Teraz do mnie dotarło, że naprawdę muszę uciekać.
Szybko się więc podniosłam i zaczęłam pędzić przed siebie. Uciekałam tam gdzie zawsze pojawiałam się po teleportacji do akademii.
W pewnym momencie popatrzyłam się za siebie i zobaczyłam, że biegnie za mną Golarz Filip. Pomimo iż byłam już zmęczona to przyśpieszyłam aby mnie nie złapał.
Gdy dobiegłam na miejsce szybko stanęłam na wyznaczonym miejscu i obraz przed oczami zaczął mi się rozmazywać. Ostatnie co usłyszałam to krzyk mężczyzny.
***
Albert
Siedziałem na metalowej ławce w jakimś pomieszczeniu które wyglądało jak piwnica. Do swojej ręki miałam przyczepione jakieś kable. Nie mogłem myśleć. Musiałem być posłuszny Panu.
Gdy tak siedziałem, usłyszałem, że ktoś otwiera drzwi...
- Albert to ty! - Ucieszył się Vincent.
Spojrzałem na mężczyznę.
- Jesteś. Wrogiem. - Powiedziałem mechanicznym głosem - Nie.
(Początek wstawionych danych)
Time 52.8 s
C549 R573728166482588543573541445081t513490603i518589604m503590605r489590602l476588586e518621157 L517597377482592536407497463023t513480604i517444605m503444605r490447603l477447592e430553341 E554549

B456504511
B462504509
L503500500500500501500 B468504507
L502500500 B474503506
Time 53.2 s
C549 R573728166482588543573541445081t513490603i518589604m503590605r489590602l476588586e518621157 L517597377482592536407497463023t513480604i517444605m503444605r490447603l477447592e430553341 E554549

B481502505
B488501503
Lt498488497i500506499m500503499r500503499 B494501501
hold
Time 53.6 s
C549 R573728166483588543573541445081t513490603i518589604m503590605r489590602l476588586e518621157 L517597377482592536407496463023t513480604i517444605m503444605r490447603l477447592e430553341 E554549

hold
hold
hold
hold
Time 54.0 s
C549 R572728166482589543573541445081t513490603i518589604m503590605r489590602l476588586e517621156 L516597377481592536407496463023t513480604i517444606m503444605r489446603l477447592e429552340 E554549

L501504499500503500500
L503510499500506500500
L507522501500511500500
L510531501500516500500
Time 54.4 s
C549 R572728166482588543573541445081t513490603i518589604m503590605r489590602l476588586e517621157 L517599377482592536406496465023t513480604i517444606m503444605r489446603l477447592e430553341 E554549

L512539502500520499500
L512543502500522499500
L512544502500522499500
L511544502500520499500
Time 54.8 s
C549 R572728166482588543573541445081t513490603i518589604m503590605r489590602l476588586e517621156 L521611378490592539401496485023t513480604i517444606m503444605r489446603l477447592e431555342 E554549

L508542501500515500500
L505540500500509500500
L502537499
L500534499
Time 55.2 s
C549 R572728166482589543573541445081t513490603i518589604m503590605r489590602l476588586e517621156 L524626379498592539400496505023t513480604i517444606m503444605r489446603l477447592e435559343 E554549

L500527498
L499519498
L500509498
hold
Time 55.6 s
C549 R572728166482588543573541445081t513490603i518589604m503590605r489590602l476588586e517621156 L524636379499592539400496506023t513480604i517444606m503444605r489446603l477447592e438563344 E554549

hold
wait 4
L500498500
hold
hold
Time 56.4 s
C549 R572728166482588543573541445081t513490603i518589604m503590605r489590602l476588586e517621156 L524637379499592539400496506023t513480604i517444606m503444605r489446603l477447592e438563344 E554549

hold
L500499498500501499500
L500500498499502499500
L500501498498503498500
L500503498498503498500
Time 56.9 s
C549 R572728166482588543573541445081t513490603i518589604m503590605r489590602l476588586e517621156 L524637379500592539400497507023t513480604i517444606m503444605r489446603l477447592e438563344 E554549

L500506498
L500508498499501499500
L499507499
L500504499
Mogę. Z. Tobą. Iść.
- Albert... Ada cię potrzebuje... Martwi się o ciebie...
I wtedy poczułem, że zaczynam myśleć.
Poruszyłem delikatnie i ledwo widocznie palcami a potem przekręciłem lekko głowę w stronę kabli podłączonych do mojego ramienia. Całą swoją siłą podniosłem drugą rękę i wyrwałem je z mojego ciała.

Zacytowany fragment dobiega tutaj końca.